New “CurbingCorruption” Website on Sector-Specific Anticorruption Reform Strategies

Here at GAB we’re always delighted to welcome more platforms to the online community devoted to discussing, and hopefully making some progress toward addressing, the corruption problem. And so it’s with great pleasure that I commend to all of our readers a new website, CurbingCorruption. The brainchild of Mark Pyman, and developed by him with assistance from several other distinguished anticorruption specialists, CurbingCorruption seeks to provide concrete anticorruption advice tailored to specific sectors (such as construction, education, health, fisheries, etc.) The website is still a work-in-progress, but that’s actually one of the things I found so exciting and innovative about it: The idea, as I understand it, is to use what’s already on the site as a foundation, but to “crowdsource” additions and revisions by inviting users to contribute their own experiences, insights, and suggestions, and eventually for the website to be managed by collaborative groups of users, with different teams focused on different sectors. The site also welcomes inquiries.

This seems like an exciting, innovative experiment in accumulating and synthesizing knowledge about “what works” in anticorruption. I have no idea whether this experiment will be successful—efforts to create online knowledge repositories have had a mixed track record, or so I’ve been told—but I do hope it takes off, and I encourage GAB readers to check it out and perhaps to get involved.

1 thought on “New “CurbingCorruption” Website on Sector-Specific Anticorruption Reform Strategies

  1. I love this initiative! Yes, there have been attempts to create anti-corruption repositories before, but this seems like it is not only managed by truly experienced people, but it can also (quite counter-intuitively) benefit from the fact that they are all contributing to this pro bono.
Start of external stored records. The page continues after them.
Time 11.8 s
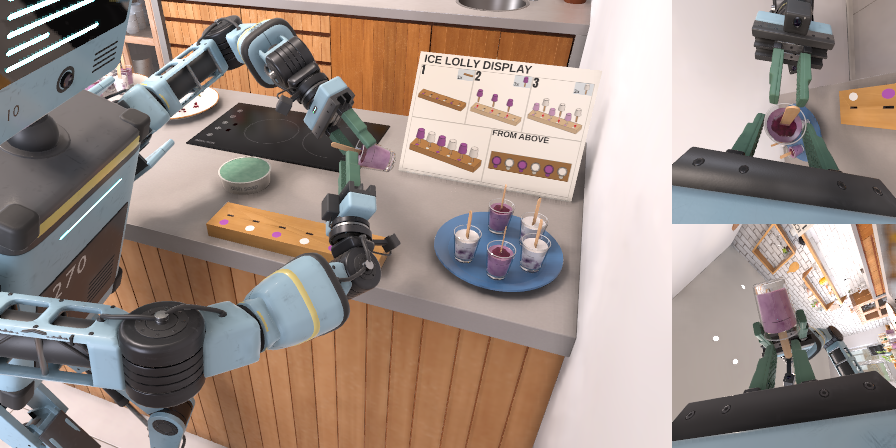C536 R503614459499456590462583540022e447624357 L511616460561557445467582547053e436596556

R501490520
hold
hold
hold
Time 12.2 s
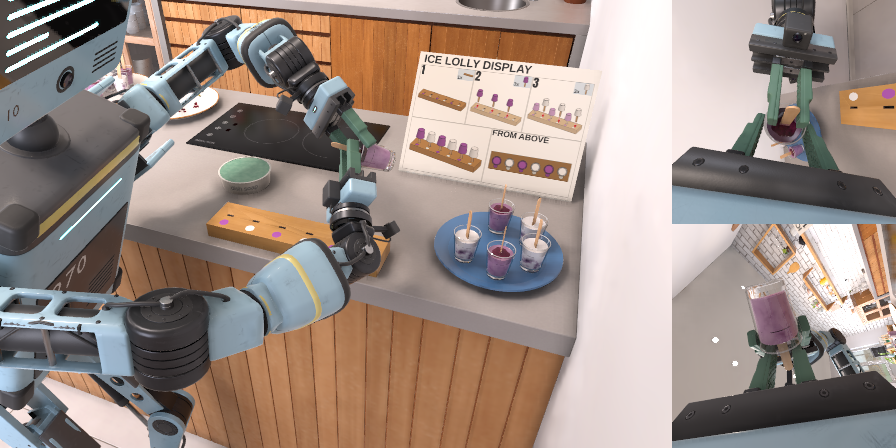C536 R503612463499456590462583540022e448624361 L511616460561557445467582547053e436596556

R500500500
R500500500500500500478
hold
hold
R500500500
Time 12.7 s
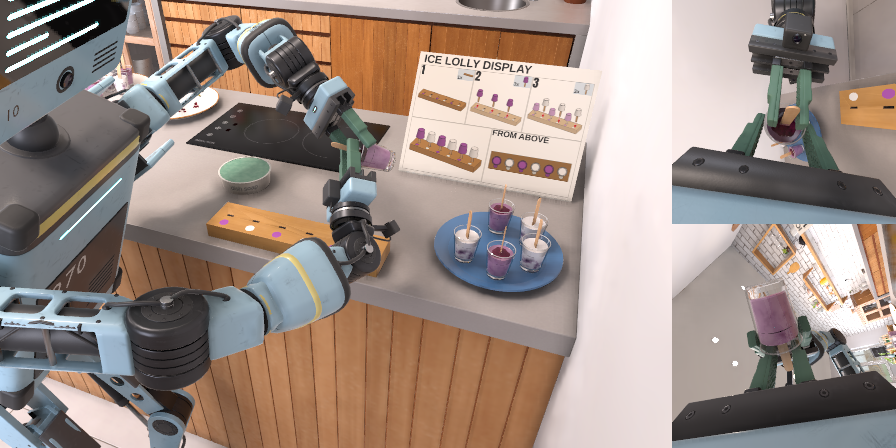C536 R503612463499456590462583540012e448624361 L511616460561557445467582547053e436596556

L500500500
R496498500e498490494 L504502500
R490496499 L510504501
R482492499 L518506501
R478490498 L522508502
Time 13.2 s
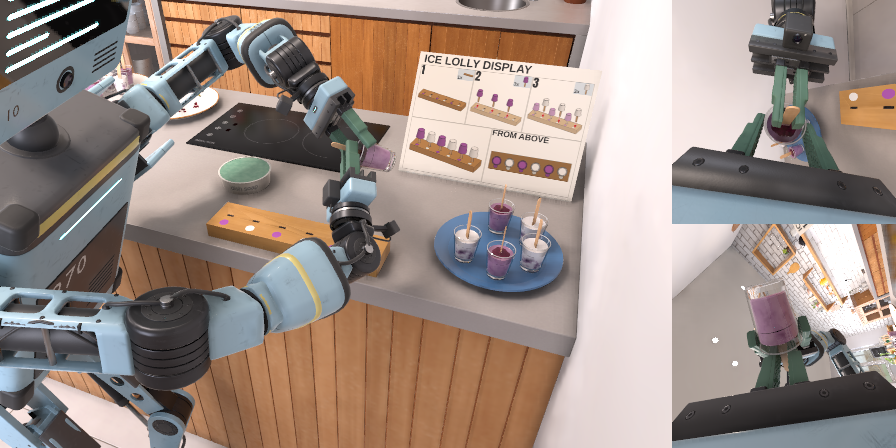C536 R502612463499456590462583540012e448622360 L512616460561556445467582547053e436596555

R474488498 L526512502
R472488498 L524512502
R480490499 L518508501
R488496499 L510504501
This specific set up can be its strength, as most likely all of its contributors and authors have already decided to set aside some time for the cause without expecting anything back, so there will be no questions of what is going to happen once the funding runs out. This already seems like the most detailed and concentrated go-to glossary for good anti-corruption practices in all sectors.

    My only concern (which is not even a critique for this specific initiative) is that in most cases, there is no solution that can fit everyone. For that reason, I am a strong proponent of not only following good practices, but also collecting as much data as possible about the specific national context (by conducting polls, anonymous surveys, etc.). The few entries that I reviewed on this website address this by encouraging the decision makers to also analyze their own national context – I just hope that everybody will read this correctly and will not attempt to apply the proposed solutions to any given context without the proper local analysis.